The pupil should observe the general form and external construction of the caterpillar, watching it feeding, in action, and at rest.
Notice how the creature moves. Find its head, its segments (similar divisions of the body), and its breathing holes along the sides of the body. Try to find its eyes, any feelers, wings or paddles. Try to loosen it from its support; find the tiny hooks on the feet for clinging fast.
Questions.
- Give the general color of your specimen and explain how this color may make it conspicuous or may aid its concealment.
- Describe the outer surface or covering of the caterpillar. What structures, if any, are there, which might make the animal distasteful or inedible?
- How many pairs of legs are there? How are they distributed along the body? Counting the segments, state which ones bear no legs.
- To what extent do the legs act in locomotion? Are they mere organs for attachment while the body swings forward and backward, or do the legs do this, as in a horse? Make a complete statement.
- Notice the openings of the internal breathing tubes. How are they protected against dust and other foreign matter?
- Does the caterpillar seem to be a warm-blooded animal? State how the free access of air along the body would influence internal temperature.
- What do you know about a caterpillar's appetite? How might caterpillars be beneficial or harmful? What means has nature of holding their numbers in check?
- Recalling that caterpillars finally "sleep" for several days or weeks and awaken as winged creatures, how can you account for their appetites?
THE TUSSOCK MOTH
Materials.
Directions for the study of the caterpillar stage will be found in the exercise "The Living Caterpillar," and directions for the study of the adult male form will be found in the exercise "The Living Butterfly or Moth." The female tussock moth is a wingless, thick-bodied creature, gray in color, very downy, and about three fourths of an inch long. The following directions apply more particularly to the study of the cocoons and the general harmfulness of the tussock moth.

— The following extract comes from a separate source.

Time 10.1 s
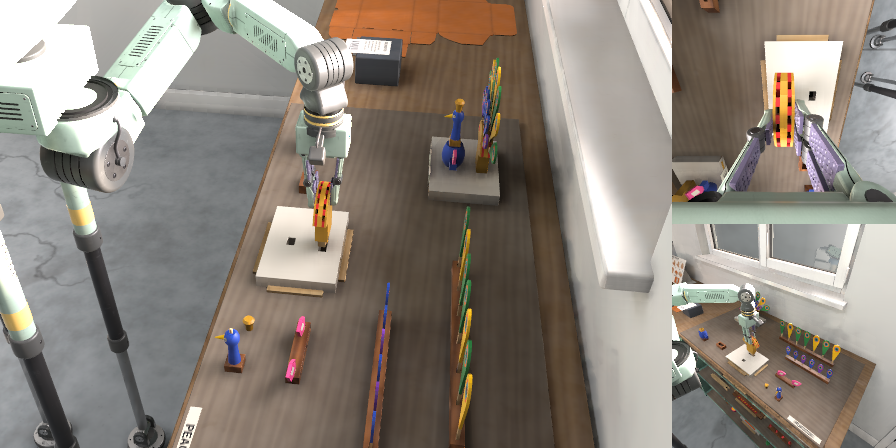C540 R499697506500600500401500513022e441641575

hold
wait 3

This exercise may be done best outside of the classroom, the pupil answering the questions on scrap paper and rewriting these notes in the laboratory. Living caterpillars, cocoons, some of them bearing their frothy masses of wax and eggs, pupæ, and adult moths of both sexes may be used in the laboratory.

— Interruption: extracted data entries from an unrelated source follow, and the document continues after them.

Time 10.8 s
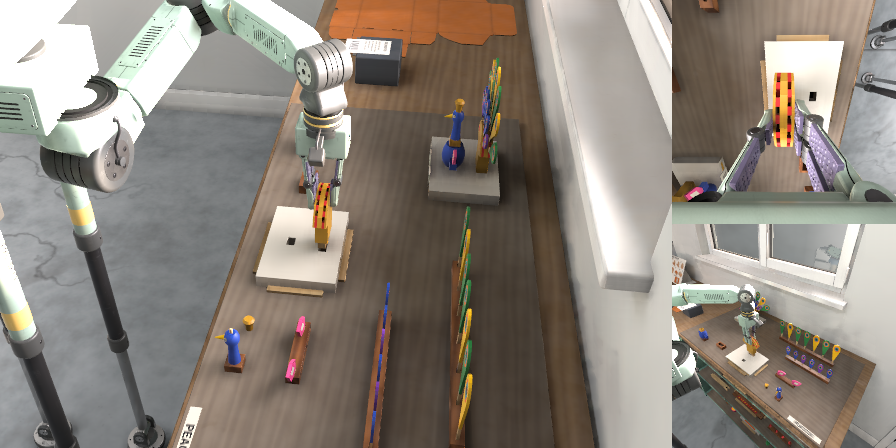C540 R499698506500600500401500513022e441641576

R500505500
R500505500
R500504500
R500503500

Observations and Questions.
- On what kinds of trees are the cocoons and the caterpillars generally found? What effect have the caterpillars on the trees, and what may possibly be the final effect upon the trees of the locality or the entire district?
- Upon what part of the tree are the cocoons made, and why? Where on the bark are they, and why?
- Is the opening of the cocoon at the upper or the lower end? What reason can you assign for this?
- Count the number of cocoons upon the entire tree or estimate it by counting those upon a part of the tree. Now count the number of eggs on a cocoon. Assuming that one half of the cocoons bear eggs, calculate the number of caterpillars on a tree next year.
- How is the waxy covering of the eggs a particularly good protection against winter weather?
- Investigate the interiors of several cocoons and state what you find.
- On the pupa find the jointed and tapering hinder end, abdomen, and at the head region and lying along the under side, the marks of the legs and the feelers, and possibly the wings, all pressed close against the body. Find also the breathing pores along the sides of the abdomen.
- Unlikeness between male and female is called "sexual dimorphism." Explain how the tussock moth shows this. For what work does each form seem particularly adapted?
- What methods would you use that the tussock moth might be destroyed or kept out of a community?